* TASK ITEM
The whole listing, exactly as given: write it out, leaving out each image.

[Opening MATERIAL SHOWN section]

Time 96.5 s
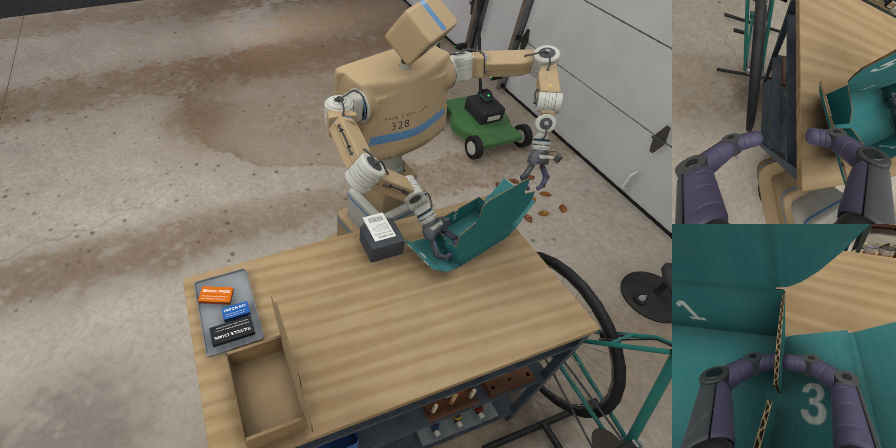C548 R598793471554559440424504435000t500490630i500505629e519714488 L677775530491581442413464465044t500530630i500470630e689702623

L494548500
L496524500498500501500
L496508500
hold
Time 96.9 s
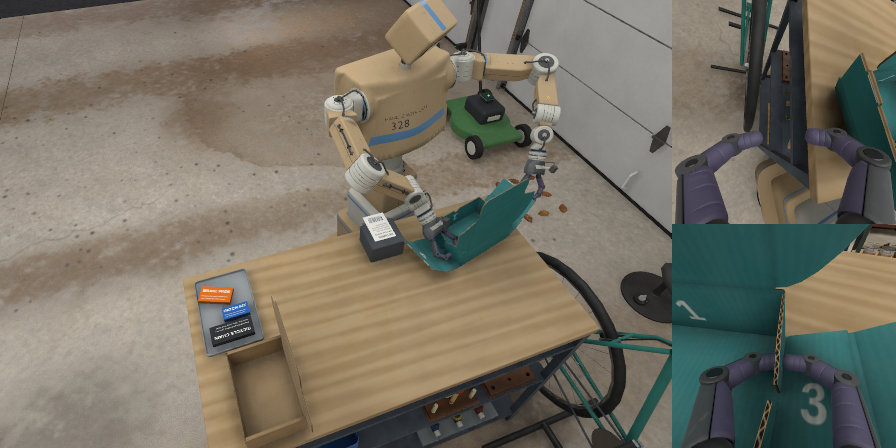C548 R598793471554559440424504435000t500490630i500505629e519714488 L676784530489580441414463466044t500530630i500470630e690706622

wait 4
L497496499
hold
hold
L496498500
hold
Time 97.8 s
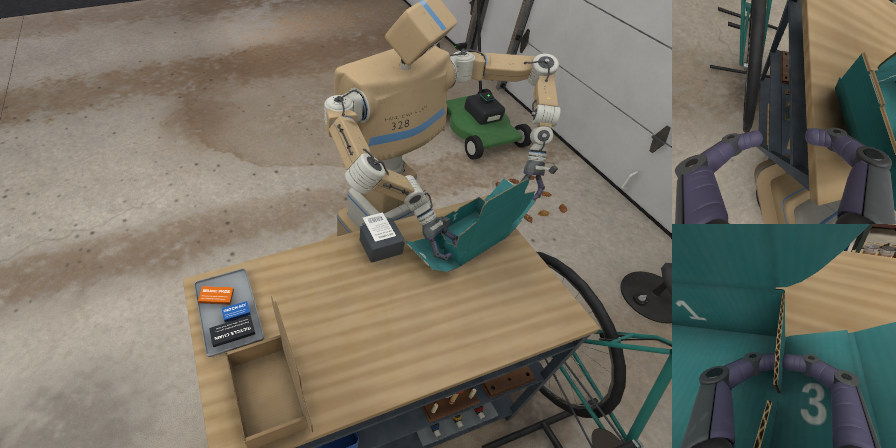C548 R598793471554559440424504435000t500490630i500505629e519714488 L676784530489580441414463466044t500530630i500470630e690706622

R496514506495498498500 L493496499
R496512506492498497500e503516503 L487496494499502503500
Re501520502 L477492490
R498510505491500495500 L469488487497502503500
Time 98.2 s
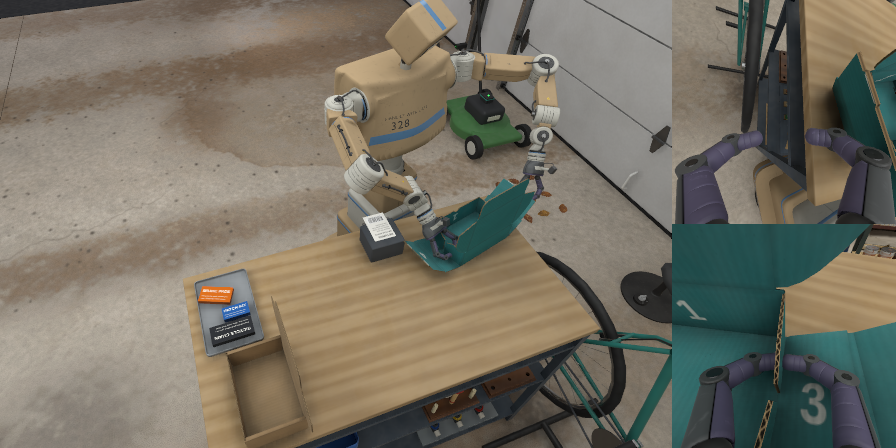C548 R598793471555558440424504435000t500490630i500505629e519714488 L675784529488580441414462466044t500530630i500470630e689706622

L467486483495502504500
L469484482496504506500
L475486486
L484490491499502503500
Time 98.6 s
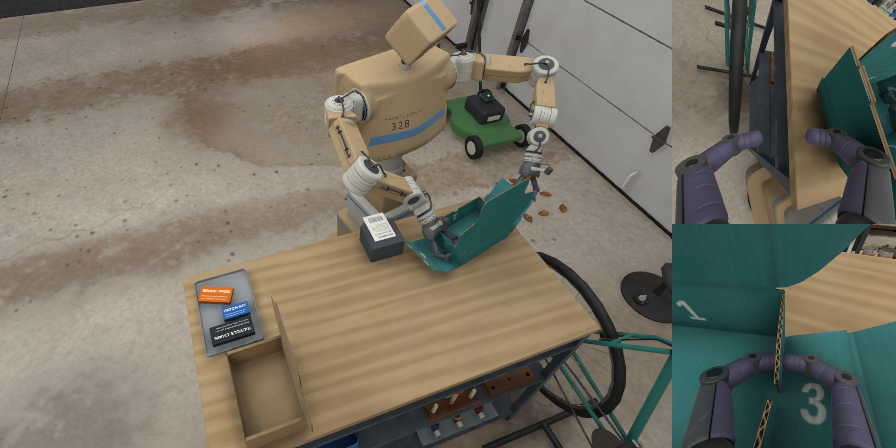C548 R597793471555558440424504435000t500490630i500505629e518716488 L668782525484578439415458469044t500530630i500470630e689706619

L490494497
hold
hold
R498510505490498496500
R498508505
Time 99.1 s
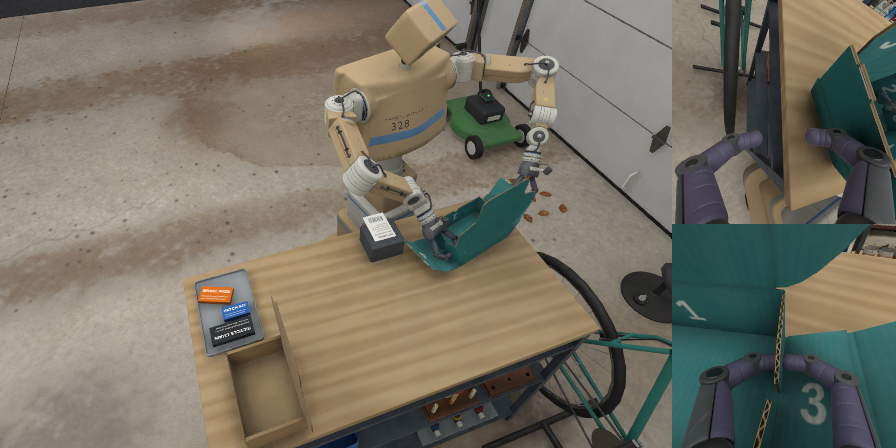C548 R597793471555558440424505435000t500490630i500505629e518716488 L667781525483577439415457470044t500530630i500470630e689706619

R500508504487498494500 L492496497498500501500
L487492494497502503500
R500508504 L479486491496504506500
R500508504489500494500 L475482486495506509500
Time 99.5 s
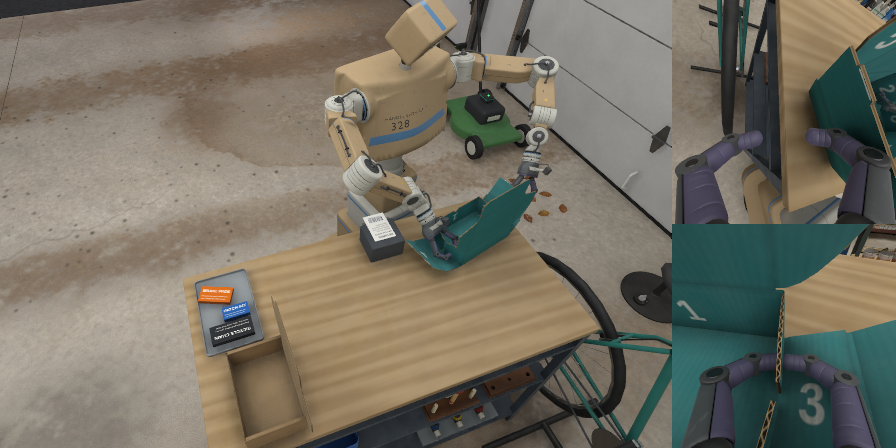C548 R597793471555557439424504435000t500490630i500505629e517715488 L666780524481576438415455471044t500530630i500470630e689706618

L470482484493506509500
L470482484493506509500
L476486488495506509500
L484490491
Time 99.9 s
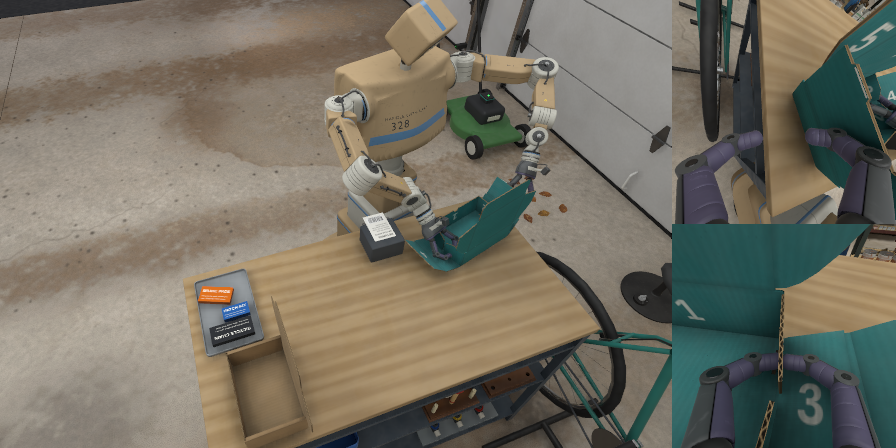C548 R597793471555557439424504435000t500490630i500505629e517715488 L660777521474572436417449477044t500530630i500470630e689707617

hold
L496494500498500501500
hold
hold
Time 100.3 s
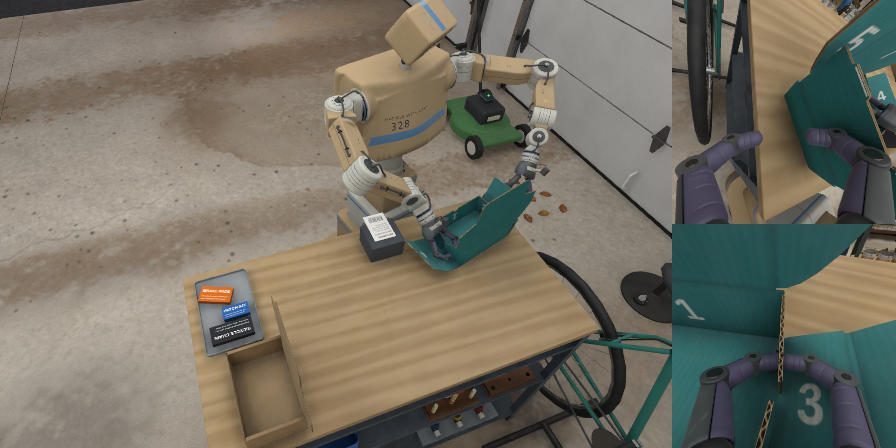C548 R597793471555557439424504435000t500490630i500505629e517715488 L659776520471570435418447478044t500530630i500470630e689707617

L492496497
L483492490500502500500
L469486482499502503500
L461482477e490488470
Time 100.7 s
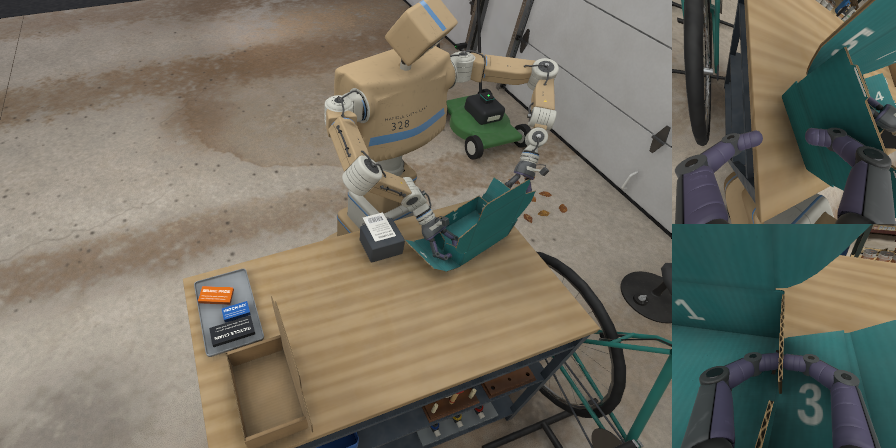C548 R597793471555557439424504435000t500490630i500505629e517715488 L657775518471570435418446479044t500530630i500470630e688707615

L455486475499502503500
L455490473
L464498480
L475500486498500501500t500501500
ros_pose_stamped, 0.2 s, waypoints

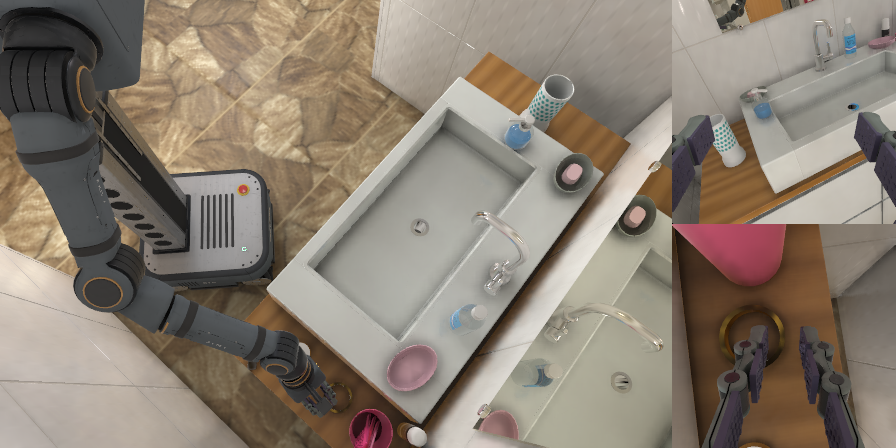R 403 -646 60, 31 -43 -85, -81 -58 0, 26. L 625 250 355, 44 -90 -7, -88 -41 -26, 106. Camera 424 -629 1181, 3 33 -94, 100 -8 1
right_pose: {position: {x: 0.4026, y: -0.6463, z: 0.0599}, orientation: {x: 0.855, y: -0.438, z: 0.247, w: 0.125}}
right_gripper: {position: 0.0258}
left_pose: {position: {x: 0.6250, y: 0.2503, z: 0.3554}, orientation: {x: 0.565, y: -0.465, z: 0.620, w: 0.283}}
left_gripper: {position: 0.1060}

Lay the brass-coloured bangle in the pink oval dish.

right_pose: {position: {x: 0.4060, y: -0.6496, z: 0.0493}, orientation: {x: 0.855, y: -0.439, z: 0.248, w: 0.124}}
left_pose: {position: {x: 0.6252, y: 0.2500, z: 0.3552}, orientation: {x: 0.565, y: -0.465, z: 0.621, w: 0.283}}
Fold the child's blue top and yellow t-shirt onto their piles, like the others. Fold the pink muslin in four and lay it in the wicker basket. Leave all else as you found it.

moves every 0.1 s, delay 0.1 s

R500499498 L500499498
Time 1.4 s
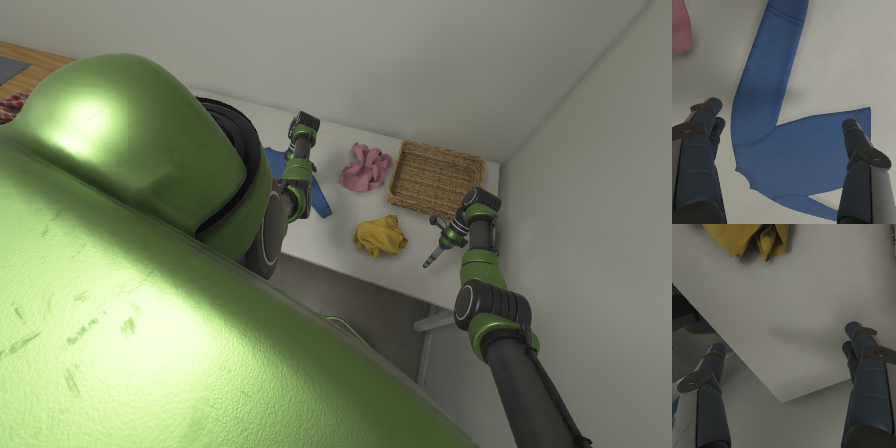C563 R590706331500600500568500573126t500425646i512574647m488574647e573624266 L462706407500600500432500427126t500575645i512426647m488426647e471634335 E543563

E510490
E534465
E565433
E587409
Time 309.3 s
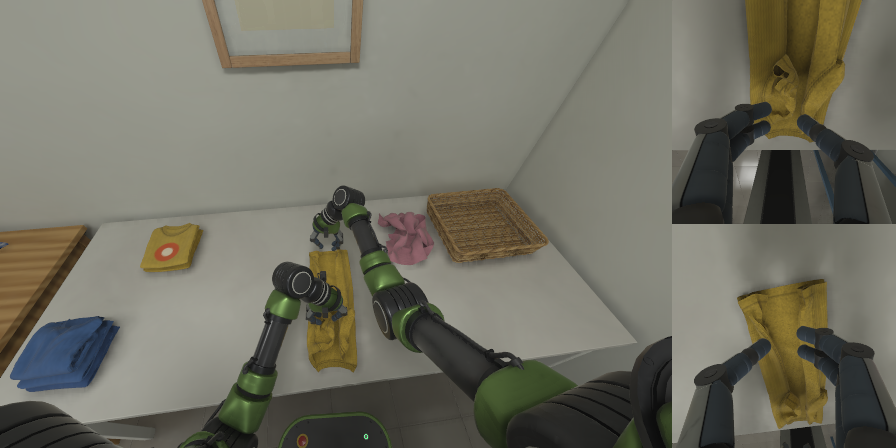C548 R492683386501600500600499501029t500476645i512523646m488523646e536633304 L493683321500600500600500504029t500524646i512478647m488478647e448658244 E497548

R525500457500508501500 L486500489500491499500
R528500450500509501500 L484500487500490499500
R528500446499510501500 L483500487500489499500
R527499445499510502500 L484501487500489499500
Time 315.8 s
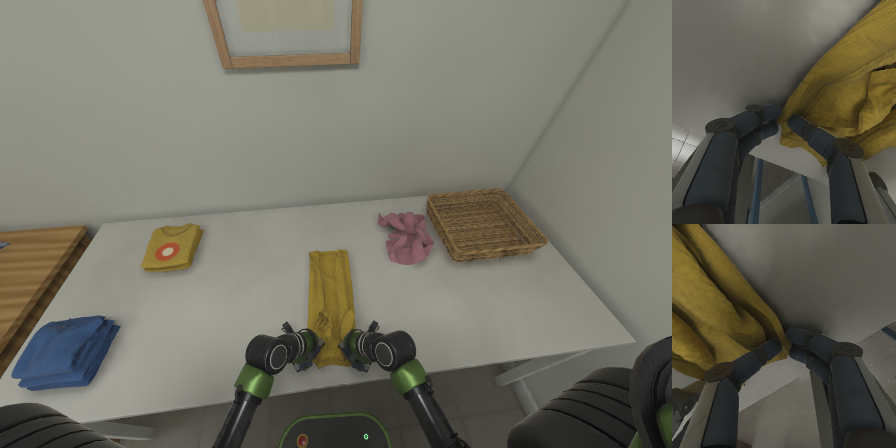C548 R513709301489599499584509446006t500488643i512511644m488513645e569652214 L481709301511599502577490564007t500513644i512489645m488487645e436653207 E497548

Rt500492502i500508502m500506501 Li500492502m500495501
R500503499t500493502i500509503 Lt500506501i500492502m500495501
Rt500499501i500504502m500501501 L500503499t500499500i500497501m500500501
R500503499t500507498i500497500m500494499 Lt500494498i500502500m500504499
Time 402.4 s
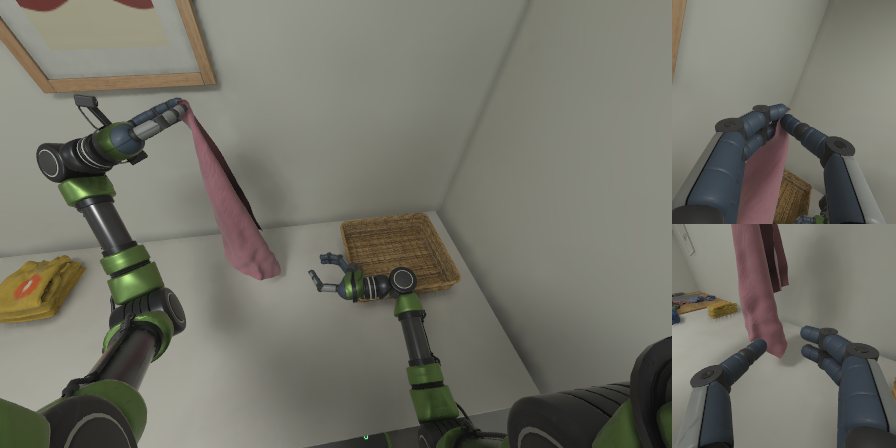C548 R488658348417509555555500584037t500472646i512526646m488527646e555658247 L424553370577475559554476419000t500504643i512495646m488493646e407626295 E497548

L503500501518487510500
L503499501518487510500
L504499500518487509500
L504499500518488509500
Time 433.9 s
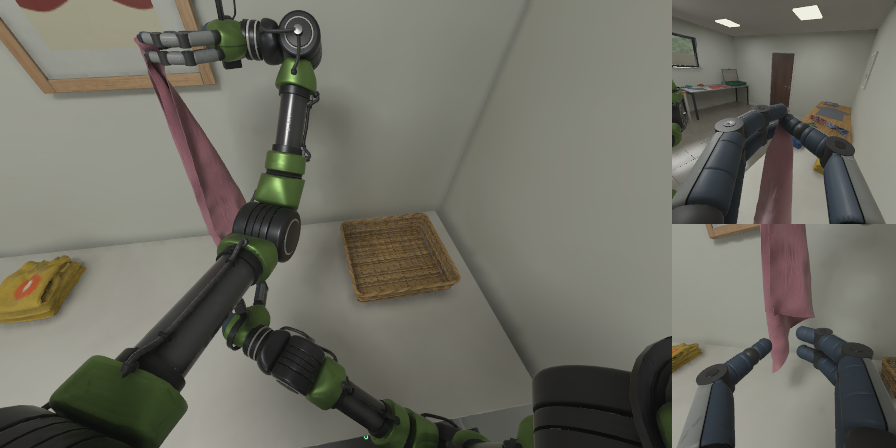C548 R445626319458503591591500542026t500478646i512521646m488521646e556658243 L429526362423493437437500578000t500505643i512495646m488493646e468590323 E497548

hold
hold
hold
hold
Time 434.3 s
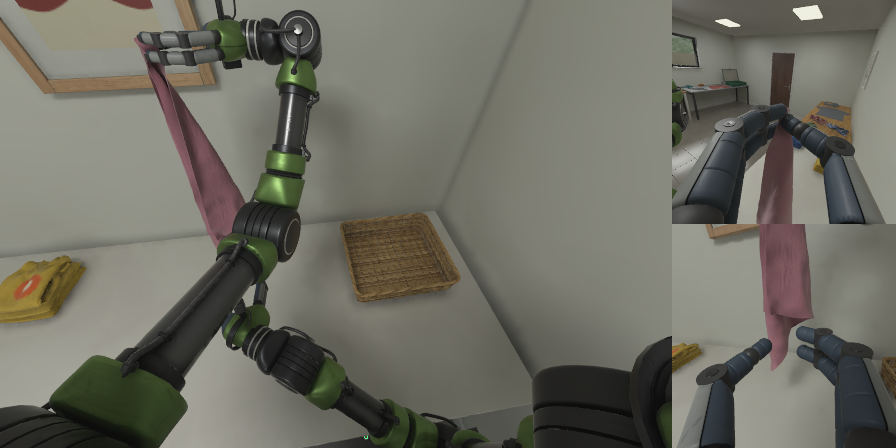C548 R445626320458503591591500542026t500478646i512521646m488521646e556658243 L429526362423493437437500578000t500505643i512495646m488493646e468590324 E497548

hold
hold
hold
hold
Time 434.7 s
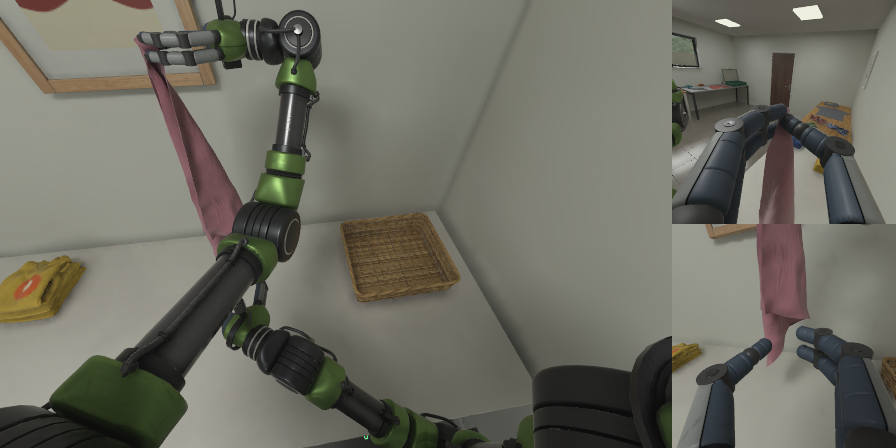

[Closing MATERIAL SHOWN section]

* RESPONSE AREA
Time 96.5 s
C548 R598793471554559440424504435000t500490630i500505629e519714488 L677775530491581442413464465044t500530630i500470630e689702623

L494548500
L496524500498500501500
L496508500
hold
Time 96.9 s
C548 R598793471554559440424504435000t500490630i500505629e519714488 L676784530489580441414463466044t500530630i500470630e690706622

wait 4
L497496499
hold
hold
L496498500
hold
Time 97.8 s
C548 R598793471554559440424504435000t500490630i500505629e519714488 L676784530489580441414463466044t500530630i500470630e690706622

R496514506495498498500 L493496499
R496512506492498497500e503516503 L487496494499502503500
Re501520502 L477492490
R498510505491500495500 L469488487497502503500
Time 98.2 s
C548 R598793471555558440424504435000t500490630i500505629e519714488 L675784529488580441414462466044t500530630i500470630e689706622

L467486483495502504500
L469484482496504506500
L475486486
L484490491499502503500
Time 98.6 s
C548 R597793471555558440424504435000t500490630i500505629e518716488 L668782525484578439415458469044t500530630i500470630e689706619

L490494497
hold
hold
R498510505490498496500
R498508505
Time 99.1 s
C548 R597793471555558440424505435000t500490630i500505629e518716488 L667781525483577439415457470044t500530630i500470630e689706619

R500508504487498494500 L492496497498500501500
L487492494497502503500
R500508504 L479486491496504506500
R500508504489500494500 L475482486495506509500
Time 99.5 s
C548 R597793471555557439424504435000t500490630i500505629e517715488 L666780524481576438415455471044t500530630i500470630e689706618

L470482484493506509500
L470482484493506509500
L476486488495506509500
L484490491
Time 99.9 s
C548 R597793471555557439424504435000t500490630i500505629e517715488 L660777521474572436417449477044t500530630i500470630e689707617

hold
L496494500498500501500
hold
hold
Time 100.3 s
C548 R597793471555557439424504435000t500490630i500505629e517715488 L659776520471570435418447478044t500530630i500470630e689707617

L492496497
L483492490500502500500
L469486482499502503500
L461482477e490488470
Time 100.7 s
C548 R597793471555557439424504435000t500490630i500505629e517715488 L657775518471570435418446479044t500530630i500470630e688707615

L455486475499502503500
L455490473
L464498480
L475500486498500501500t500501500
ros_pose_stamped, 0.2 s, waypoints

R 403 -646 60, 31 -43 -85, -81 -58 0, 26. L 625 250 355, 44 -90 -7, -88 -41 -26, 106. Camera 424 -629 1181, 3 33 -94, 100 -8 1
right_pose: {position: {x: 0.4026, y: -0.6463, z: 0.0599}, orientation: {x: 0.855, y: -0.438, z: 0.247, w: 0.125}}
right_gripper: {position: 0.0258}
left_pose: {position: {x: 0.6250, y: 0.2503, z: 0.3554}, orientation: {x: 0.565, y: -0.465, z: 0.620, w: 0.283}}
left_gripper: {position: 0.1060}

Lay the brass-coloured bangle in the pink oval dish.

right_pose: {position: {x: 0.4060, y: -0.6496, z: 0.0493}, orientation: {x: 0.855, y: -0.439, z: 0.248, w: 0.124}}
left_pose: {position: {x: 0.6252, y: 0.2500, z: 0.3552}, orientation: {x: 0.565, y: -0.465, z: 0.621, w: 0.283}}
Fold the child's blue top and yellow t-shirt onto their piles, like the others. Fold the pink muslin in four and lay it in the wicker basket. Leave all else as you found it.

moves every 0.1 s, delay 0.1 s

R500499498 L500499498
Time 1.4 s
C563 R590706331500600500568500573126t500425646i512574647m488574647e573624266 L462706407500600500432500427126t500575645i512426647m488426647e471634335 E543563

E510490
E534465
E565433
E587409
Time 309.3 s
C548 R492683386501600500600499501029t500476645i512523646m488523646e536633304 L493683321500600500600500504029t500524646i512478647m488478647e448658244 E497548

R525500457500508501500 L486500489500491499500
R528500450500509501500 L484500487500490499500
R528500446499510501500 L483500487500489499500
R527499445499510502500 L484501487500489499500
Time 315.8 s
C548 R513709301489599499584509446006t500488643i512511644m488513645e569652214 L481709301511599502577490564007t500513644i512489645m488487645e436653207 E497548

Rt500492502i500508502m500506501 Li500492502m500495501
R500503499t500493502i500509503 Lt500506501i500492502m500495501
Rt500499501i500504502m500501501 L500503499t500499500i500497501m500500501
R500503499t500507498i500497500m500494499 Lt500494498i500502500m500504499
Time 402.4 s
C548 R488658348417509555555500584037t500472646i512526646m488527646e555658247 L424553370577475559554476419000t500504643i512495646m488493646e407626295 E497548

L503500501518487510500
L503499501518487510500
L504499500518487509500
L504499500518488509500
Time 433.9 s
C548 R445626319458503591591500542026t500478646i512521646m488521646e556658243 L429526362423493437437500578000t500505643i512495646m488493646e468590323 E497548

hold
hold
hold
hold
Time 434.3 s
C548 R445626320458503591591500542026t500478646i512521646m488521646e556658243 L429526362423493437437500578000t500505643i512495646m488493646e468590324 E497548

hold
hold
hold
hold
Time 434.7 s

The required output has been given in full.